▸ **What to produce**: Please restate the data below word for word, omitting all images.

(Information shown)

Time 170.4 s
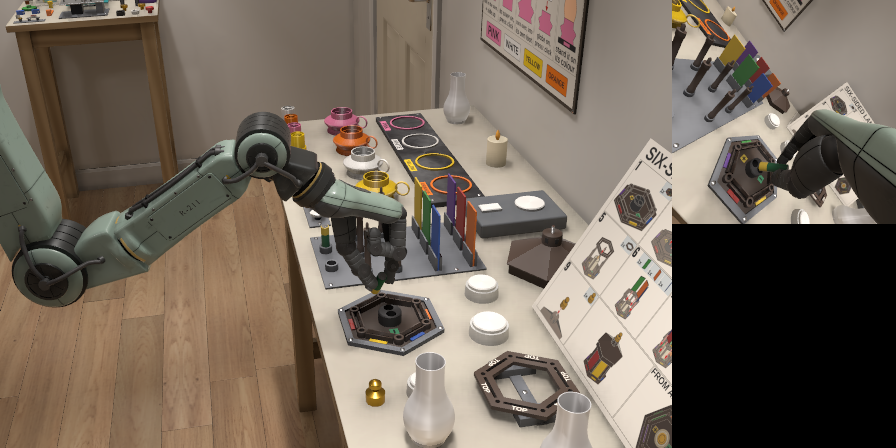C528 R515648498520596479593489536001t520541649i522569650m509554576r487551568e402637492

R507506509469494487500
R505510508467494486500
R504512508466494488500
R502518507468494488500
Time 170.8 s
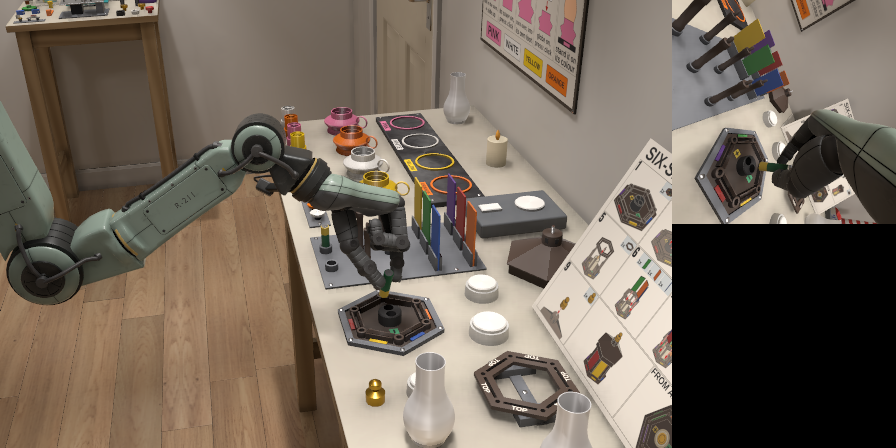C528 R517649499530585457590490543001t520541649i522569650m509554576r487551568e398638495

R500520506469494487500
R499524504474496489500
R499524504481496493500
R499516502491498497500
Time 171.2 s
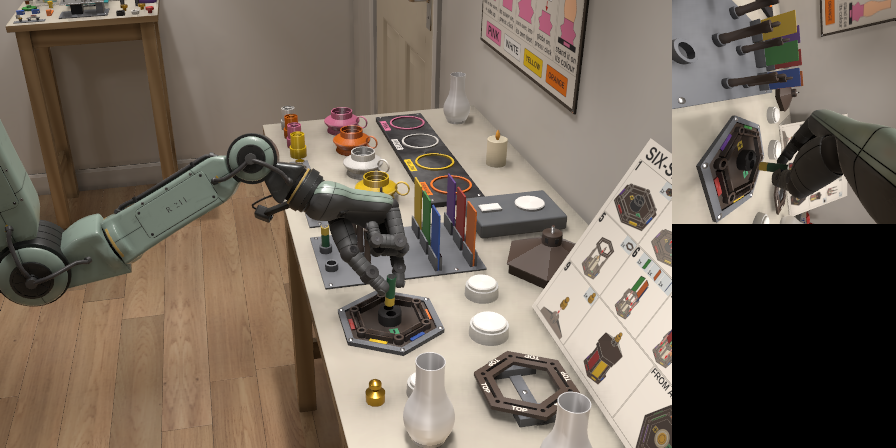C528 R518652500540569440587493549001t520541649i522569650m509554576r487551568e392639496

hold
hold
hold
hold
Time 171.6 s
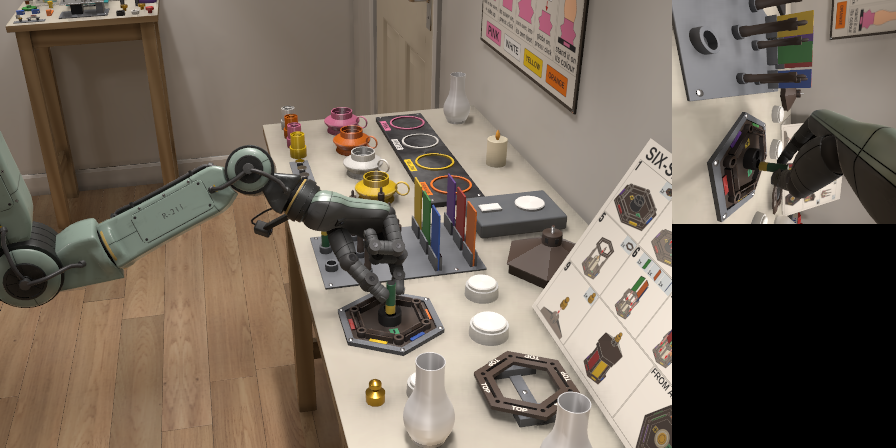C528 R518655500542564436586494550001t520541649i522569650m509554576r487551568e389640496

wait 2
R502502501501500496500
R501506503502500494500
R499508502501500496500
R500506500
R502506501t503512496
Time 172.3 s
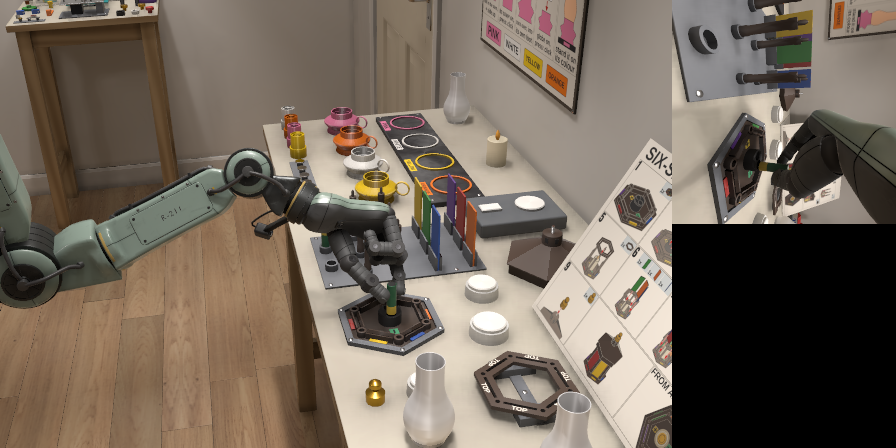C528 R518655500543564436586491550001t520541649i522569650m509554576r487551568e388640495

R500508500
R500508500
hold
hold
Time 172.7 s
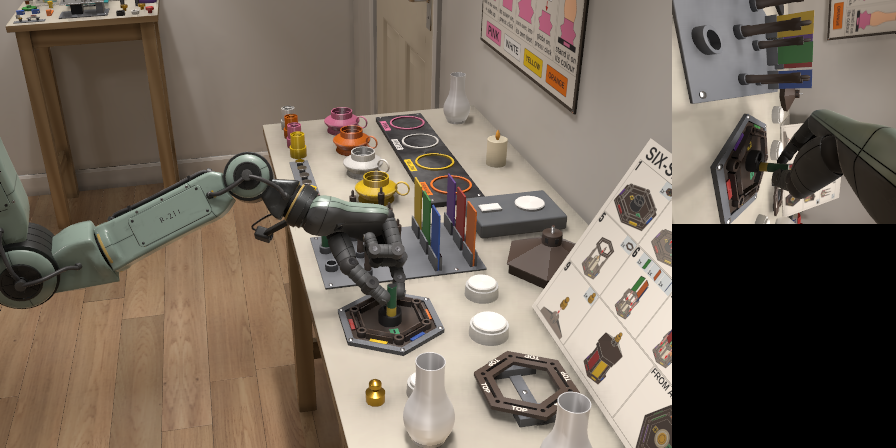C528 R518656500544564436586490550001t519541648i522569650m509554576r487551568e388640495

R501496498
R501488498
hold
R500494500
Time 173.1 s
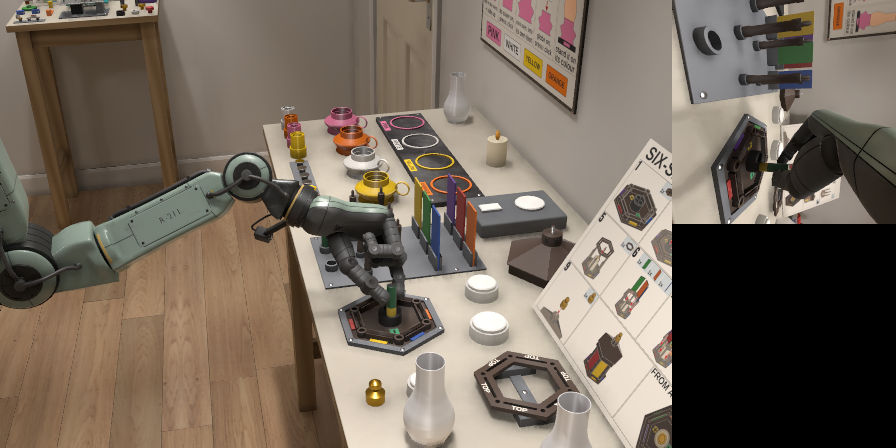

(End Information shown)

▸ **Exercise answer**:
Time 170.4 s
C528 R515648498520596479593489536001t520541649i522569650m509554576r487551568e402637492

R507506509469494487500
R505510508467494486500
R504512508466494488500
R502518507468494488500
Time 170.8 s
C528 R517649499530585457590490543001t520541649i522569650m509554576r487551568e398638495

R500520506469494487500
R499524504474496489500
R499524504481496493500
R499516502491498497500
Time 171.2 s
C528 R518652500540569440587493549001t520541649i522569650m509554576r487551568e392639496

hold
hold
hold
hold
Time 171.6 s
C528 R518655500542564436586494550001t520541649i522569650m509554576r487551568e389640496

wait 2
R502502501501500496500
R501506503502500494500
R499508502501500496500
R500506500
R502506501t503512496
Time 172.3 s
C528 R518655500543564436586491550001t520541649i522569650m509554576r487551568e388640495

R500508500
R500508500
hold
hold
Time 172.7 s
C528 R518656500544564436586490550001t519541648i522569650m509554576r487551568e388640495

R501496498
R501488498
hold
R500494500
Time 173.1 s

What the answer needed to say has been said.